ACOs hone in on diseases

Some accountable care organizations (ACO) are taking chronic condition management a step further by focusing on particular costly diseases.

For example, Florida Blue (formerly Blue Cross and Blue Shield of Florida) and the Moffitt Cancer Center in Tampa, Fla., last month launched an ACO dedicated to cancer patients, American Medical News reported. And the Accountable Kidney Care Collaborative under DaVita, which acquired the group practice HealthCare Partners, will focus on kidney disease.

"I would expect an increasing number of disease-specific accountable care ventures to develop over time," John Redding, manager at Indianapolis-based Blue Consulting Services, told amednews.

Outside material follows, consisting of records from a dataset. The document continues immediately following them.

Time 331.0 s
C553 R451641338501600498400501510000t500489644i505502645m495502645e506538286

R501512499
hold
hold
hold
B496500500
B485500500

Although ACOs have already targeted chronic conditions under health reform, disease-specific ACOs can focus on cancer and end-stage renal disease--some of the most expensive populations who might get lost in a "traditional" ACO.

For instance, Medicare spent $32.9 billion on treatment for end-stage renal disease patients in 2010. But reducing hospitalizations, standardizing protocols and improving patient engagement could help control the costs and care of those patients.

For now, only a small number of entities are testing disease-specific ACOs, amednews noted.

According to a November report by Salt Lake City-based healthcare intelligence firm Leavitt Partners and Orem, Utah-based KLAS Research, 65 percent of the ACOs are "mainstream," with Medicare Shared Savings or commercial payer arrangements. A fifth are "toe-dippers," which are just getting started and unsure of a long-term strategy. And 15 percent are forerunners that were functioning before ACOs even were defined.

Earlier this month, the U.S. Department of Health & Human Services announced more than a hundred Medicare ACOs. HHS said the organizations could save up to $940 million over four years if they meet quality measures.